Voici les données démographiques de la population incluse résumées dans le tableau 1. On note que ce sont des sujets relativement jeunes mais avec un surpoids important.

tableau 2

Le tableau 2 montre le pourcentage d’allègement du poids du corps necessaire pour obtenir la douleur la moins forte possible au cours des exercices de marche en LBPP

tableau 3

Le tableau 3 montre les variations de la douleur mesurée par EVA tout au long des séances à chque intervalle de 5 minutes. Il existe une différence significative entre les séances LBPP et FWB au profit des premières (22,6 +/-21,5 contre 30,0 +/- 20,1 : p<0,05)

La figure 1 montre les variations de la douleur en fonction du temps de marche et selon le type de l’exercice éffectué.

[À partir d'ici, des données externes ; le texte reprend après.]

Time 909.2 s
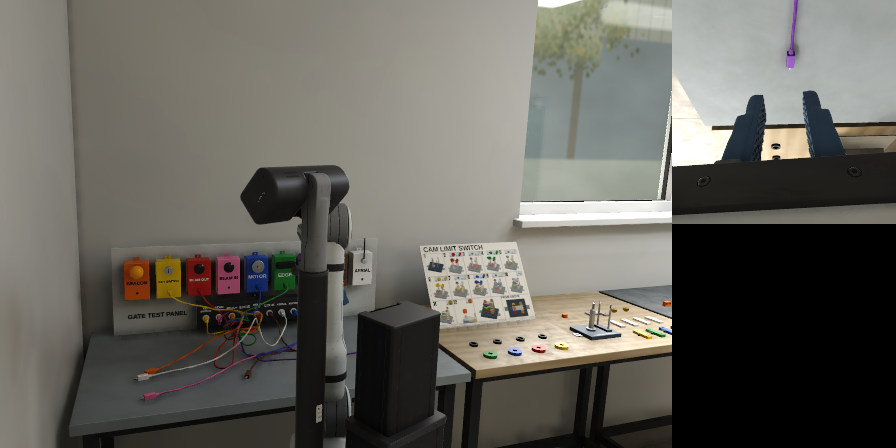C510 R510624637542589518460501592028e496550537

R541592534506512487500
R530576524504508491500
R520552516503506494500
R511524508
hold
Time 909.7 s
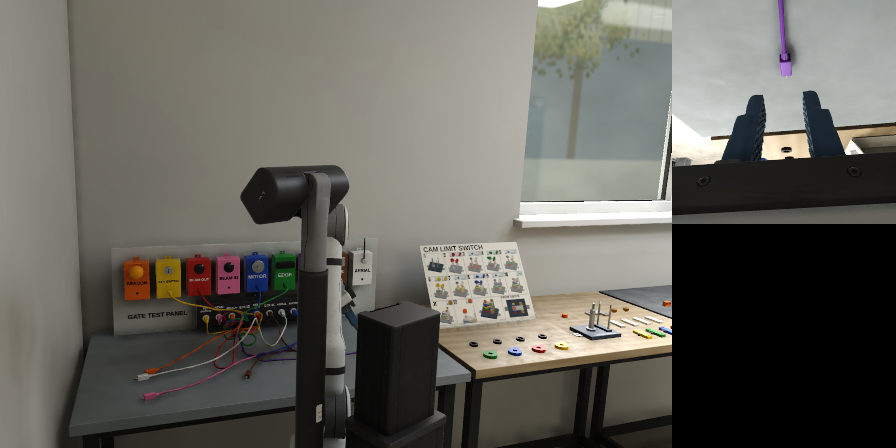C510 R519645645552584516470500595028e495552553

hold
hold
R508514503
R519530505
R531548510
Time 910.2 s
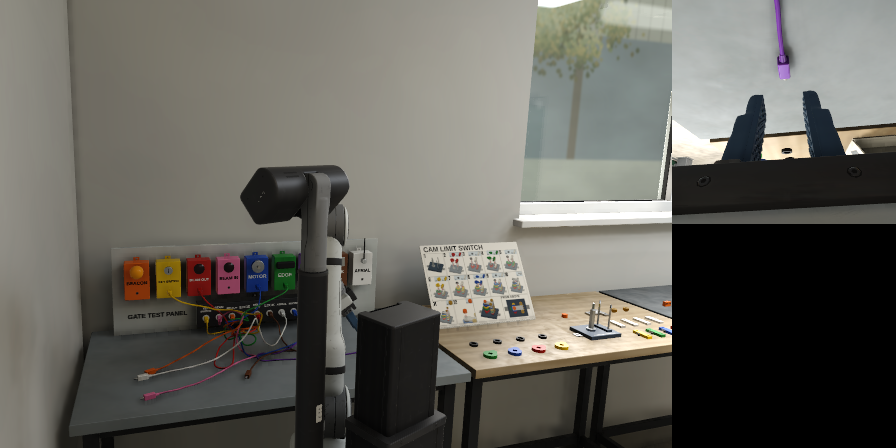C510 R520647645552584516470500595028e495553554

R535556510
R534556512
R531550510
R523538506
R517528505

On voit que les exercices en LBPP sont significativement moins douloureux et que l’amplititude de l’augmentation en fonction du temps écoulé est bien moindre malgré une douleur initiale identique dans les deux groupes en début d’exercice

figure 1

Le tableau 4 montre qu’il n’y a aucun changement significatif dans le score de KOOS quelles que soient les périodes analysées ; avant sessions de marche 1 ou 2 ou  celle 1 semaine après les exercices.

RESULTATS

tableau 4

Une diminution moyenne par LBPP de 12,4 % du poids corporel apporte aux patients un soulagement significatif de la douleur au cours de la marche et empêche une exacerbation de la douleur des genoux arthrosiques au cours de l’exercice. Il est à noter que le score-index composite KOOS n’a pas été modifié significativement pendant la durée de l’étude.

CONCLUSIONS DES AUTEURS

Ils suggèrent que cette technologie LBPP soit utilisée en toute sécurité et efficacement pour simuler la perte de poids et réduire la gonalgie induite par les exercices de marche chez les patients en surpoids  atteints de gonarthrose symptomatique. Ces résultats pourraient, selon eux avoir des implications importantes lors de l’élaboration de futures stratégies pour le traitement des patients ayant une arthrose du genou à risque.

NOTRE AVIS

Cette étude est intéressante car:

  • elle met en évidence de façon certaine la relation entre la prise de poids et l’intensité de la douleur au cours de la gonarthrose. Cela est suggéré dans toutes les études. Les auteurs ont établi qu’une perte de poids de 12% était le seuil à partir duquel un patient voyait sa douleur diminuer significativement au cours de la marche. 
  • elle apporte de façon irréfutable au sujet obèse un argument intéressant pour l’inciter à entamer une cure d’amaigrissement.
  • elle permet de proposer à des sujets qui souffrent à la marche de réaliser des exercices devenus indolores sous technologie LBPP. C’est donc un moyen d’aider le patient à maigrir en pratiquant de façon indolore un exercice comme la marche qu’ils ne peuvent pas envisager dans la vie courante. 


 Bibliographie

*Takacs J, Anderson JE, Leiter JR, Macdonald PB, Peeler JD. Lower body positive pressure: an emerging technology in the battle against knee osteoarthritis? Clin Interv Aging. 2013;8:983-91.
Department of Human Anatomy and Cell Science, University of Manitoba, Winnipeg, Manitoba, Canada.